BORIS Johnson has told a Scottish Court that he will need to ask Brussels for an extension to the Brexit negotiations if No Deal is reached.

The Prime Minister has always insisted the UK will come out of Europe on Halloween, come what may.

But documents submitted to Scotland’s highest court, on behalf of the Tory leader, make clear he will not try to frustrate the Benn Act that mandates him to ask the EU to delay Brexit.

The law, passed by MPs last month, means that if the Prime Minister is unable to have secured a deal by October 19 then he must either get the support of the Commons for a No-Deal Brexit or write to the EU to ask for extension.

READ MORE: Boris Johnson insists he will not request Brexit extension

The Government’s submission states that the Prime Minister accepts “he is subject to the public law principle that he cannot frustrate its purpose or the purpose of its provisions. Thus he cannot act so as to prevent the letter requesting the specified extension in the act from being sent.”

The documents were part of the Government’s defence in legal action launched at the Outer House of the Court of Session by the SNP MP Joanna Cherry, lawyer and anti-Brexit campaigner Jolyon Maugham, and businessman Vince Dale.

They’re asking the courts to create an order which would force Johnson to send the letter and prohibit him from frustrating the Act’s purpose.

This would effectively ban him from asking EU member states to deny the letter’s request by sending a further letter which contradicts it.

Government lawyer Andrew Webster said there was no need for the order: “What we have is a clear statement on behalf of the Prime Minister and government as to what it will do in respect to the requirements of the 2019 Act.

“They have been put on record so there can be no doubt.”

He insisted Johnson would abide by the Benn Act anyway and not attempt to “frustrate” its intention.

The National: Joanna Cherry at the Court of SessionsJoanna Cherry at the Court of Sessions

Aidan O’Neill QC, representing the campaigners behind the legal action, said Johnson could not be trusted.

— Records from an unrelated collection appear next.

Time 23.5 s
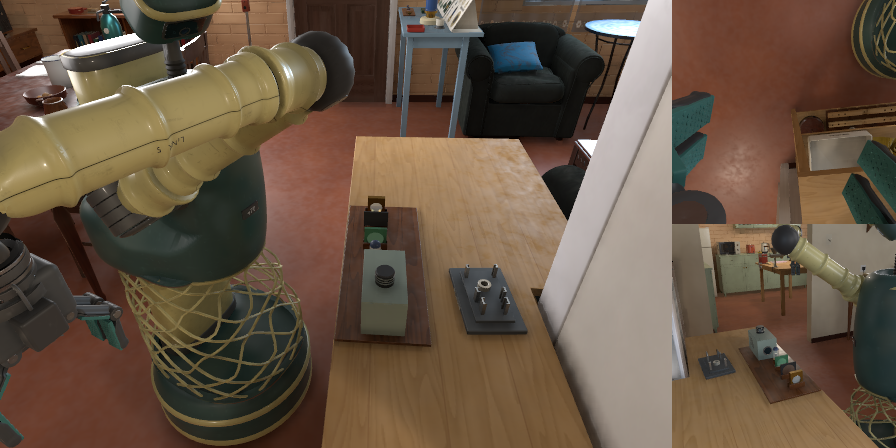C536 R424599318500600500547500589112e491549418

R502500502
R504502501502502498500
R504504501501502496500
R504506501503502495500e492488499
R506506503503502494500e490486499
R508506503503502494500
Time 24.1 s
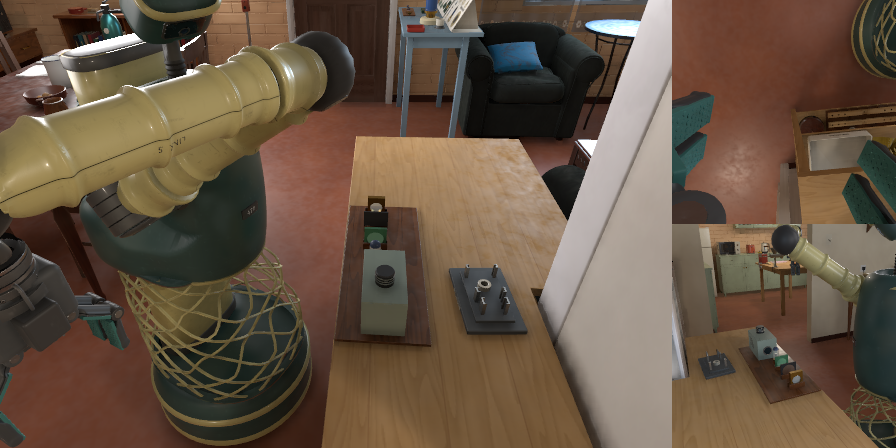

He referred to promises made by the Prime Minister that he would rather be “dead in a ditch” than send a letter requesting an extension, and that the UK will leave on October 31 “do or die”.

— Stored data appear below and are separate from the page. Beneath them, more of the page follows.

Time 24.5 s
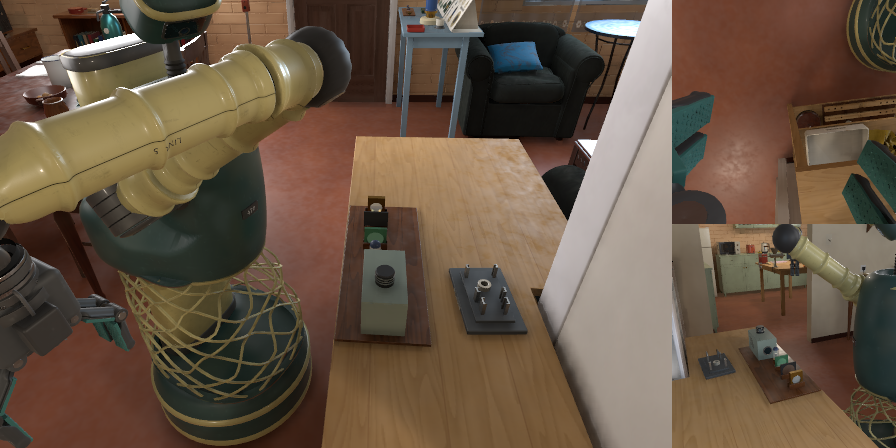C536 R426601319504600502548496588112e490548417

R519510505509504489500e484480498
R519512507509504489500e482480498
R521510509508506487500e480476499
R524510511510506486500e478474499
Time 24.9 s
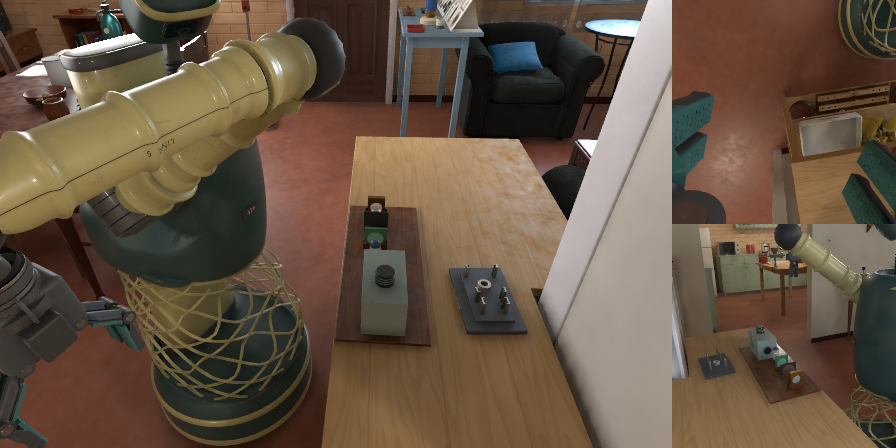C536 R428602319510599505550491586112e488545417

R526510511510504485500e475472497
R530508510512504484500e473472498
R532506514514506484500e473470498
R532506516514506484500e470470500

O’Neill said: “We can’t trust this government, in light of statements it has made, that it will comply with the law.”

After news that Johnson was prepared to ask for an extension emerged, a “senior Downing Street” source briefed the BBC, saying that the Benn Act “can be interpreted in different ways” and the Government would not be prevented from “doing other things that cause no delay including other communications, private and public.”

That was then raised in court, by O’Neill who said it was proof of the Government’s “spin, misunderstanding and misinterpretation” of the Act.

Late yesterday afternoon, the Prime Minister took to Twitter. He said: “New deal or no deal – but no delay. #GetBrexitDone #LeaveOct31”.

Lord Pentland, who was hearing the case, is due to give his ruling on the interdict application on Monday.

READ MORE: EU cancels Brexit talks as Boris Johnson's proposals fail to convince​

In a statement released last night, Cherry said the day’s events showed that Johnson “simply cannot be trusted to obey the law.”

She added: “The Tory leader has shown time and again that he is dangerous, untrustworthy – and must be removed from office.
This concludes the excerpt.